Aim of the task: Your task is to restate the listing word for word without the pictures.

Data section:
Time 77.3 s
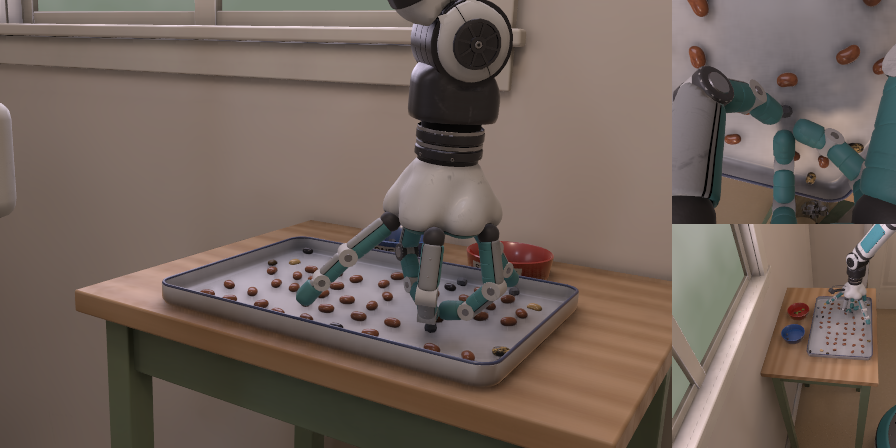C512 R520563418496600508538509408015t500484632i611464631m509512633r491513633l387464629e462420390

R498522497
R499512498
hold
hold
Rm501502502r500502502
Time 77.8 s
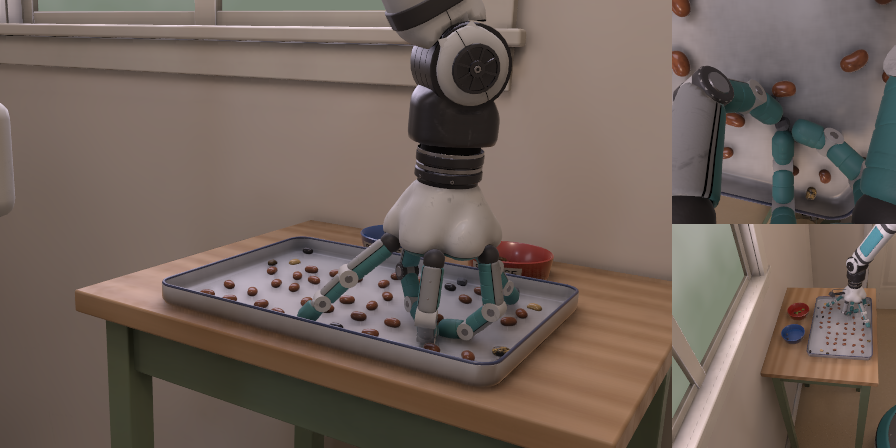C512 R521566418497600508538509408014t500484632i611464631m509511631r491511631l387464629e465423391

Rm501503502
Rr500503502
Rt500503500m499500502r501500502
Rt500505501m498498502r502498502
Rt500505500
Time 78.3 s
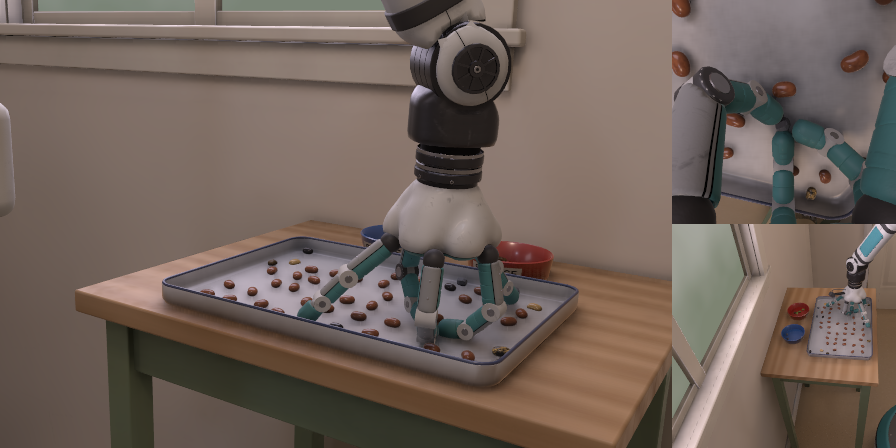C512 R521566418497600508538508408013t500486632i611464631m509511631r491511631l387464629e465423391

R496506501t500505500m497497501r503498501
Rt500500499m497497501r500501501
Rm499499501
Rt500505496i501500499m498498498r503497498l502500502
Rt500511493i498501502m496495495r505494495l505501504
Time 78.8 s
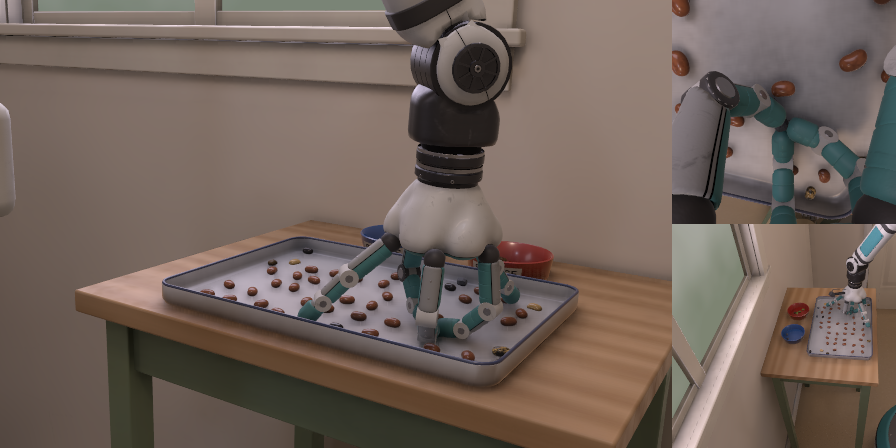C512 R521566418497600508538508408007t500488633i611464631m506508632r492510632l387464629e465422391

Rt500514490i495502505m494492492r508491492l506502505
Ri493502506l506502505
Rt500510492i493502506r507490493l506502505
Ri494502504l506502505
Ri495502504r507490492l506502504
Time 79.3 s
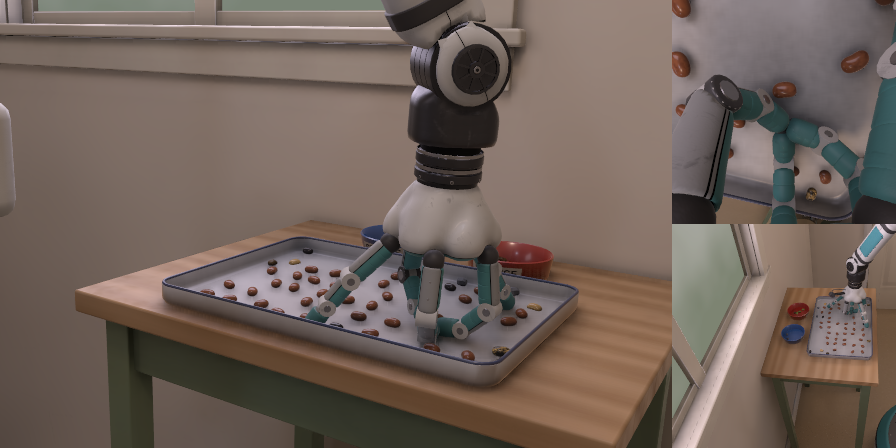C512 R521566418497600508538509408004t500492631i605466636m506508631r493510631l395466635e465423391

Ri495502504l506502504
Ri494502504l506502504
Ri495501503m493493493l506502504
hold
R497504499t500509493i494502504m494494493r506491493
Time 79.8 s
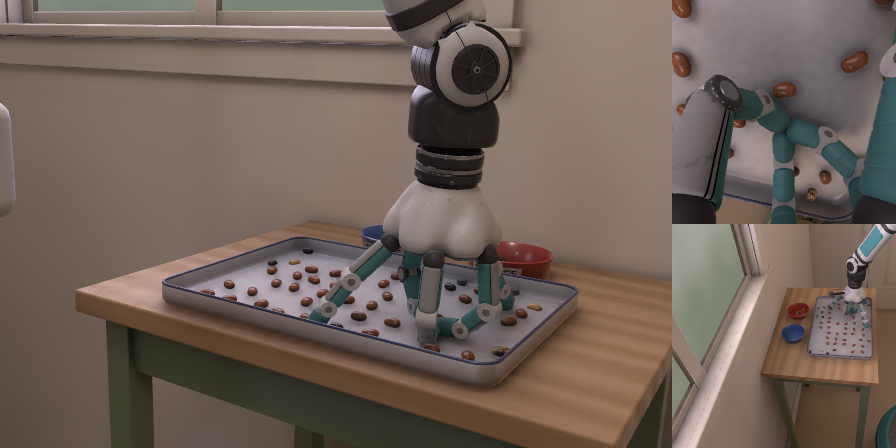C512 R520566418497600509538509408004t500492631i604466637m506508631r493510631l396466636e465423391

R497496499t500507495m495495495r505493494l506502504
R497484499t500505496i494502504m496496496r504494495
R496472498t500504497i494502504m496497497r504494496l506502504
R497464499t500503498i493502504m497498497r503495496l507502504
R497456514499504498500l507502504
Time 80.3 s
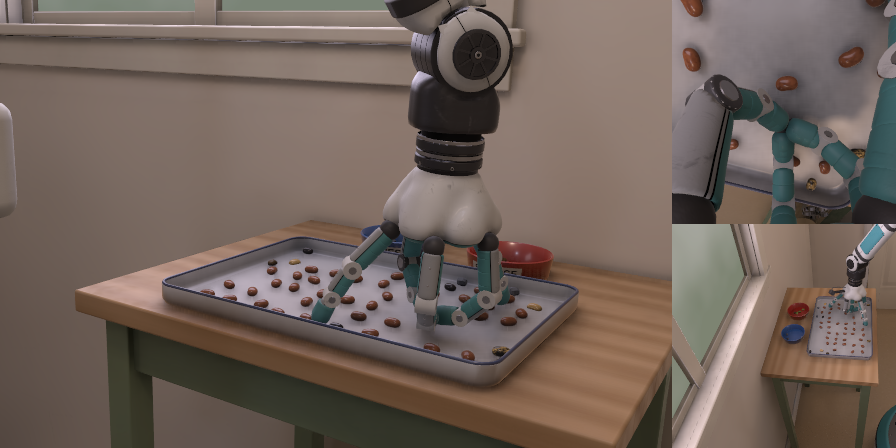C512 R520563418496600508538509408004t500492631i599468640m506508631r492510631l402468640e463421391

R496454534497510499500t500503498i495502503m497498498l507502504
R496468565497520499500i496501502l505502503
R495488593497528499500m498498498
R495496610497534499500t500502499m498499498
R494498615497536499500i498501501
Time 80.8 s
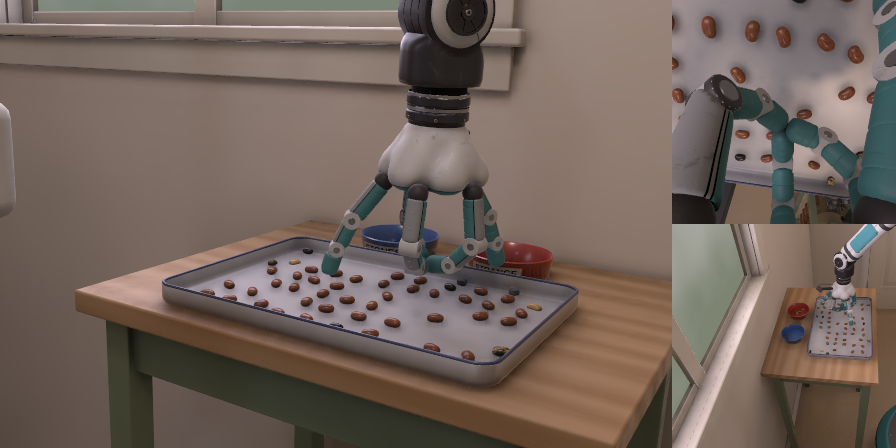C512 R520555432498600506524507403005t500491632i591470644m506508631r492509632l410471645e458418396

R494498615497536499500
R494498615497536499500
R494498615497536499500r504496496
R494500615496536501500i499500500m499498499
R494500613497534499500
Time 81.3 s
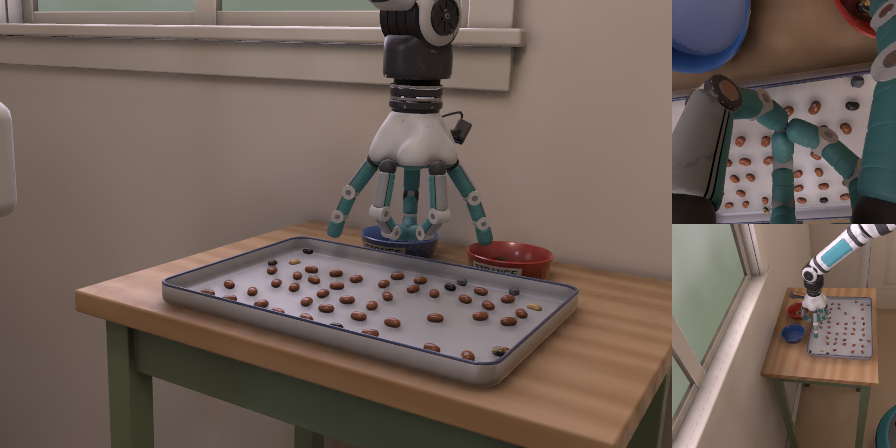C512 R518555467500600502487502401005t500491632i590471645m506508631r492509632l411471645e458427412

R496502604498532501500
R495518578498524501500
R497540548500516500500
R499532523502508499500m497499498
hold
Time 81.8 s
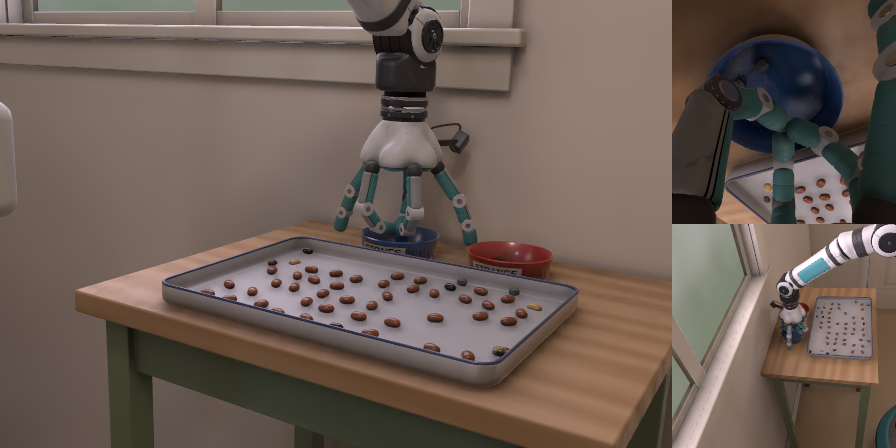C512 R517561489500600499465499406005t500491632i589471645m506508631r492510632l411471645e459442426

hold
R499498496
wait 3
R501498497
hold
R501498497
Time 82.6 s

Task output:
Time 77.3 s
C512 R520563418496600508538509408015t500484632i611464631m509512633r491513633l387464629e462420390

R498522497
R499512498
hold
hold
Rm501502502r500502502
Time 77.8 s
C512 R521566418497600508538509408014t500484632i611464631m509511631r491511631l387464629e465423391

Rm501503502
Rr500503502
Rt500503500m499500502r501500502
Rt500505501m498498502r502498502
Rt500505500
Time 78.3 s
C512 R521566418497600508538508408013t500486632i611464631m509511631r491511631l387464629e465423391

R496506501t500505500m497497501r503498501
Rt500500499m497497501r500501501
Rm499499501
Rt500505496i501500499m498498498r503497498l502500502
Rt500511493i498501502m496495495r505494495l505501504
Time 78.8 s
C512 R521566418497600508538508408007t500488633i611464631m506508632r492510632l387464629e465422391

Rt500514490i495502505m494492492r508491492l506502505
Ri493502506l506502505
Rt500510492i493502506r507490493l506502505
Ri494502504l506502505
Ri495502504r507490492l506502504
Time 79.3 s
C512 R521566418497600508538509408004t500492631i605466636m506508631r493510631l395466635e465423391

Ri495502504l506502504
Ri494502504l506502504
Ri495501503m493493493l506502504
hold
R497504499t500509493i494502504m494494493r506491493
Time 79.8 s
C512 R520566418497600509538509408004t500492631i604466637m506508631r493510631l396466636e465423391

R497496499t500507495m495495495r505493494l506502504
R497484499t500505496i494502504m496496496r504494495
R496472498t500504497i494502504m496497497r504494496l506502504
R497464499t500503498i493502504m497498497r503495496l507502504
R497456514499504498500l507502504
Time 80.3 s
C512 R520563418496600508538509408004t500492631i599468640m506508631r492510631l402468640e463421391

R496454534497510499500t500503498i495502503m497498498l507502504
R496468565497520499500i496501502l505502503
R495488593497528499500m498498498
R495496610497534499500t500502499m498499498
R494498615497536499500i498501501
Time 80.8 s
C512 R520555432498600506524507403005t500491632i591470644m506508631r492509632l410471645e458418396

R494498615497536499500
R494498615497536499500
R494498615497536499500r504496496
R494500615496536501500i499500500m499498499
R494500613497534499500
Time 81.3 s
C512 R518555467500600502487502401005t500491632i590471645m506508631r492509632l411471645e458427412

R496502604498532501500
R495518578498524501500
R497540548500516500500
R499532523502508499500m497499498
hold
Time 81.8 s
C512 R517561489500600499465499406005t500491632i589471645m506508631r492510632l411471645e459442426

hold
R499498496
wait 3
R501498497
hold
R501498497
Time 82.6 s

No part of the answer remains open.